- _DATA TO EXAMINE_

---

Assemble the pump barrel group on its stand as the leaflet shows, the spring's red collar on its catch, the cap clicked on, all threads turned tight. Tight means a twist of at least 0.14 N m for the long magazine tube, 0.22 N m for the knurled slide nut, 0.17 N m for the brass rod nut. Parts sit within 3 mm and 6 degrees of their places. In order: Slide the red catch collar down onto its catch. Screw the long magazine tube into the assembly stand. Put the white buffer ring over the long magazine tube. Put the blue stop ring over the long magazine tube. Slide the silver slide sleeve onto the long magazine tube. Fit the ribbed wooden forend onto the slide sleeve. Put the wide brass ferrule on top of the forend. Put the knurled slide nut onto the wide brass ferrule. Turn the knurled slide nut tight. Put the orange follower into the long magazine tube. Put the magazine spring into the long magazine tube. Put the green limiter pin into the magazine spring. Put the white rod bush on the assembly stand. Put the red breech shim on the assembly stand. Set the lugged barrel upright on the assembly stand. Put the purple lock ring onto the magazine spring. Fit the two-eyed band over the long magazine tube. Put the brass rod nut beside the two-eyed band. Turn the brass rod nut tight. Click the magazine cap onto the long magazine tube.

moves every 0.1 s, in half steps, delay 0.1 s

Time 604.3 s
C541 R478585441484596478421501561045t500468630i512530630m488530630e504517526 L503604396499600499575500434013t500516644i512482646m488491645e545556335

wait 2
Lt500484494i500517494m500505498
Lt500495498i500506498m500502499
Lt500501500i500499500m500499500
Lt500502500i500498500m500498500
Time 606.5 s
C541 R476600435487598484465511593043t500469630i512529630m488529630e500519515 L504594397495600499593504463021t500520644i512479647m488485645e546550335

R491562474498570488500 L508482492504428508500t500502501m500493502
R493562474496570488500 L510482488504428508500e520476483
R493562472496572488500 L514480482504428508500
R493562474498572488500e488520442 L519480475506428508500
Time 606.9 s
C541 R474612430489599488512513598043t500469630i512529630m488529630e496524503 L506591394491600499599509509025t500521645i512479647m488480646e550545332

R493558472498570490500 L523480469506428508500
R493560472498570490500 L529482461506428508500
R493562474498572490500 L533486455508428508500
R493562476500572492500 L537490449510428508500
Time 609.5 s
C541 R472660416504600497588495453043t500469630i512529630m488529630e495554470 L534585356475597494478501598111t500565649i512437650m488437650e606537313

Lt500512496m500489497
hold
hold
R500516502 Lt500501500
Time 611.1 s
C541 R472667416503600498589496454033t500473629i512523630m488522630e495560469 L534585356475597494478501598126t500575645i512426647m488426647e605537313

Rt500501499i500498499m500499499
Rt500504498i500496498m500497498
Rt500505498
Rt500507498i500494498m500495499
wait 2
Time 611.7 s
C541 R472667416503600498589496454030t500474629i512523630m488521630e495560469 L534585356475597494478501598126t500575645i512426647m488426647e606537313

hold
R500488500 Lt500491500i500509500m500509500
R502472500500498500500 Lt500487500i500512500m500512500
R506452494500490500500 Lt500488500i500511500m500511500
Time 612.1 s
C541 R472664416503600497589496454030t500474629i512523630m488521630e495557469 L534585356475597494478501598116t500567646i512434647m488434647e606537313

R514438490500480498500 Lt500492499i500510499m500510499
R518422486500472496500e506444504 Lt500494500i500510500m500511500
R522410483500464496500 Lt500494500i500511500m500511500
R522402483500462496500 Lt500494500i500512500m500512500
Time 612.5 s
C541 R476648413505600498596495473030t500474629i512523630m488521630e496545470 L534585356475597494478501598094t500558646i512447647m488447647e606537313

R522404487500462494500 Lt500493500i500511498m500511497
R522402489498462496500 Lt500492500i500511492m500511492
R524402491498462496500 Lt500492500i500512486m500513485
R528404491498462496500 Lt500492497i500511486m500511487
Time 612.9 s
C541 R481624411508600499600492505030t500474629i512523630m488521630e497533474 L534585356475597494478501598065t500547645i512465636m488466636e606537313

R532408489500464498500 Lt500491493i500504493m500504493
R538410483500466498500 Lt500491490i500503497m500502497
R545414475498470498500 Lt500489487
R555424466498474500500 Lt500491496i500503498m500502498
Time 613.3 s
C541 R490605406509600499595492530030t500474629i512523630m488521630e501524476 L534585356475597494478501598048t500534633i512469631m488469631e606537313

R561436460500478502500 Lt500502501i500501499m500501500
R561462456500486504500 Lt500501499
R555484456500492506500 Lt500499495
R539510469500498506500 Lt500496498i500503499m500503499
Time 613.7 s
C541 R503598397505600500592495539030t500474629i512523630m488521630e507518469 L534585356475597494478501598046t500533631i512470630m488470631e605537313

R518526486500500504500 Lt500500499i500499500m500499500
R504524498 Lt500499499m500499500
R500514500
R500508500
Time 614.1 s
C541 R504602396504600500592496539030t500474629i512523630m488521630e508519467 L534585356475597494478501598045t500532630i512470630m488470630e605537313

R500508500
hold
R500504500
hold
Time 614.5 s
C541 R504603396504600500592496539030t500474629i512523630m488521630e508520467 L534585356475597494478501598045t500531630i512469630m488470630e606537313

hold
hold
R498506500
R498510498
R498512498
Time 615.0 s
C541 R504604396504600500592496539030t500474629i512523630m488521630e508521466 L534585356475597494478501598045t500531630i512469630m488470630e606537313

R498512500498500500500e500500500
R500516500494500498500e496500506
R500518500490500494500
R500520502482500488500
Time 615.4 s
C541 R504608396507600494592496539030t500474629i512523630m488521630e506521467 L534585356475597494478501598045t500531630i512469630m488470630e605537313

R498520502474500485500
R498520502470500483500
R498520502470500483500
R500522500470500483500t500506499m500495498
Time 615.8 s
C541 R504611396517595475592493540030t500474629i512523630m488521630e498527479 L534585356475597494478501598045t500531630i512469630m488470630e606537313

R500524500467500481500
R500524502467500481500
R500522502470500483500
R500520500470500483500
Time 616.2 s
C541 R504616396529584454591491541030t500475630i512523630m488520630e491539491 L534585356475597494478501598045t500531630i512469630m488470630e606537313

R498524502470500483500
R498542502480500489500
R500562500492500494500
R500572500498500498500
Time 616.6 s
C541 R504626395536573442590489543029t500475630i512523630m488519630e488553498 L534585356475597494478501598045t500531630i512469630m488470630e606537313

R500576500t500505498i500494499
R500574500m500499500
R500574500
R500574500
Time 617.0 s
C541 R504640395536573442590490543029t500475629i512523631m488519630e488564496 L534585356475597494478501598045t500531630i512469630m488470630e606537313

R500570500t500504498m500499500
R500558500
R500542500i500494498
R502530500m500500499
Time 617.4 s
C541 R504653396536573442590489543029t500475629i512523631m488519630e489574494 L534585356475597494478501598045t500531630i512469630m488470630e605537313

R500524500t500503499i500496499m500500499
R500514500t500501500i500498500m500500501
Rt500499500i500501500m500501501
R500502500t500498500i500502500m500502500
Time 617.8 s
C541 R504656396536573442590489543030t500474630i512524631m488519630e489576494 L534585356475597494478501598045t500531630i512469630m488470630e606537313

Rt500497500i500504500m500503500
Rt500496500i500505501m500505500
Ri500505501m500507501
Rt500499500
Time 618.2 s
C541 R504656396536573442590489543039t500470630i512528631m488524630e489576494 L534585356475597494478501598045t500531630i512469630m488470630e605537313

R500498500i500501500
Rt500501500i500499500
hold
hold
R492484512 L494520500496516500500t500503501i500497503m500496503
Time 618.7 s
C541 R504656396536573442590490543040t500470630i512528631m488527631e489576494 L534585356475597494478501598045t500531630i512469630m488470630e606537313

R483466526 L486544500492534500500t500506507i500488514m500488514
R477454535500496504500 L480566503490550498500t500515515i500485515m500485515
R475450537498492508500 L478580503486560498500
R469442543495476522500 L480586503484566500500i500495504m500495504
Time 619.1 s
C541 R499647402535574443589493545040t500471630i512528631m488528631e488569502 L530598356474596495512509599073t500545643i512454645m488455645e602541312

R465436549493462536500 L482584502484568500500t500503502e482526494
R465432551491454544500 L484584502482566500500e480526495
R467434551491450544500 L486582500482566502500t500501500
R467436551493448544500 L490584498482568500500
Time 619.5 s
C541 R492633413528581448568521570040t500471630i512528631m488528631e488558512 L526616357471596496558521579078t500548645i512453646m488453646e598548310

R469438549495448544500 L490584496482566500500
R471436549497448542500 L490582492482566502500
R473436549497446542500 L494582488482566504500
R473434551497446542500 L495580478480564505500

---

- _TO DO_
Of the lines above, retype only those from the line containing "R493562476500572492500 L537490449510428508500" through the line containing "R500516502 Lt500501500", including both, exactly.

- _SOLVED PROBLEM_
R493562476500572492500 L537490449510428508500
Time 609.5 s
C541 R472660416504600497588495453043t500469630i512529630m488529630e495554470 L534585356475597494478501598111t500565649i512437650m488437650e606537313

Lt500512496m500489497
hold
hold
R500516502 Lt500501500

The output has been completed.